Martin Luther King Jr. and the Socialist Within

By Stephen Joseph Scott

To date, the image and memory of Martin Luther King Jr., social justice warrior, peace activist and civil rights icon in the United States, and around the world, has been manipulated, watered-down or diminished of meaning to serve the very forces of capitalist power and domination that the man spent his life in opposition to. In school textbooks in the U.S. for example, young people are taught about King the moderate man of peace, but not the radical King who, criticized by other civil-rights-leaders for speaking out against the Vietnam war, proclaimed, on April 4, 1967 at Riverside Church in New York City, the U.S. to be, “the greatest purveyor of violence in the world today.” By sanitizing the image of the man, they, corporate and governmental powers, not only control the narrative, but they dumb-down and oversimplify the message by lobotomizing the historical record. As W.E.B. Du Bois, American intellectual, asserted: “The difficulty, of course, with this philosophy is that history loses its value as an incentive and example: it paints perfect men and noble nations, but it does not tell the truth.” What Du Bois was saying is that by stripping, containing and distorting historical narratives the learner is robbed of the substance, nuance and otherness that history should provide. Each year in January as King is honored in the eyes of the public, there is little mention of the demands of the man and his mission: his fight for economic justice in a society that was built on inequality from the very start, “We can’t have a system where some of the people live in superfluous, inordinate wealth while others live in abject, deadening poverty.” King the radical has been passed-over and neutralized in order to make a moderate image of the man more digestible, not only to whitewash the general public and students alike, but to also pacify the capitalist and white supremacist power structures that he so fiercely opposed.

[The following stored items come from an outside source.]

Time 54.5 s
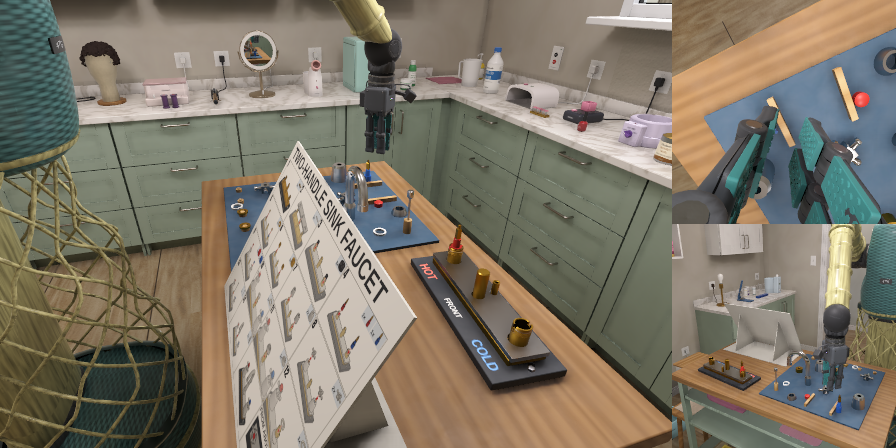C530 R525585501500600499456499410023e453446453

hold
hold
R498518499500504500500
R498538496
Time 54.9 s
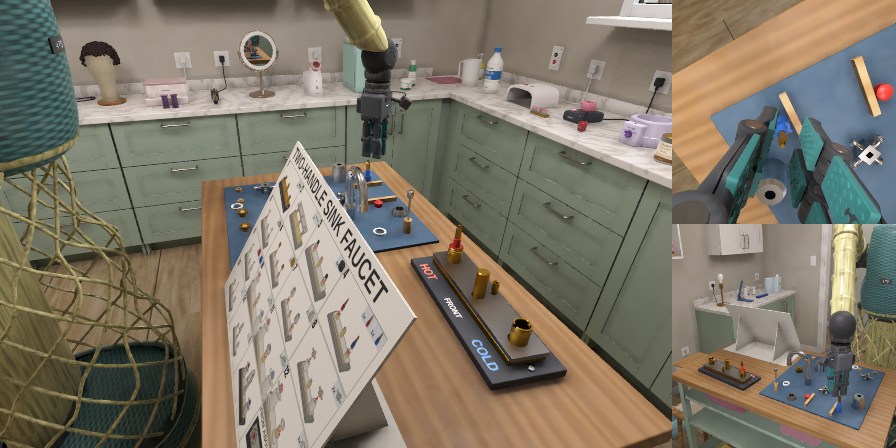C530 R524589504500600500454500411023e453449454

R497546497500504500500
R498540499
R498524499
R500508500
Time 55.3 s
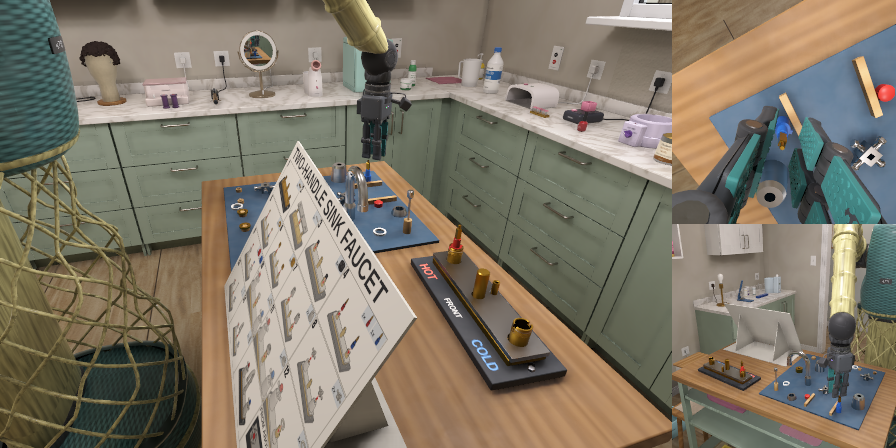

In an early and intimate correspondence, written in 1952, to his then jeune amour Coretta Scott, King declared “I am more socialistic in my economic theory than capitalistic.” When addressing a book sent to him by Coretta: Edward Bellamy’s Looking Backward: 2000-1887, King expressed: “On the negative side ... Bellamy falls victim to the same error that most writers of Utopian societies fall victim ... idealism not tempered with realism.” King was a pragmatist who understood fully the cause and effect of a capitalist system that pushed aside the needs of its populous in the name of profit, “So today capitalism has outlived its usefulness. It has brought about a system that takes necessities from the masses to give luxuries to the classes. So I think Bellamy is right in seeing the gradual decline of capitalism.” This letter reveals that King was an admitted Socialist and firm in his agreement with Bellamy’s prediction of the inevitable degeneration of capitalism.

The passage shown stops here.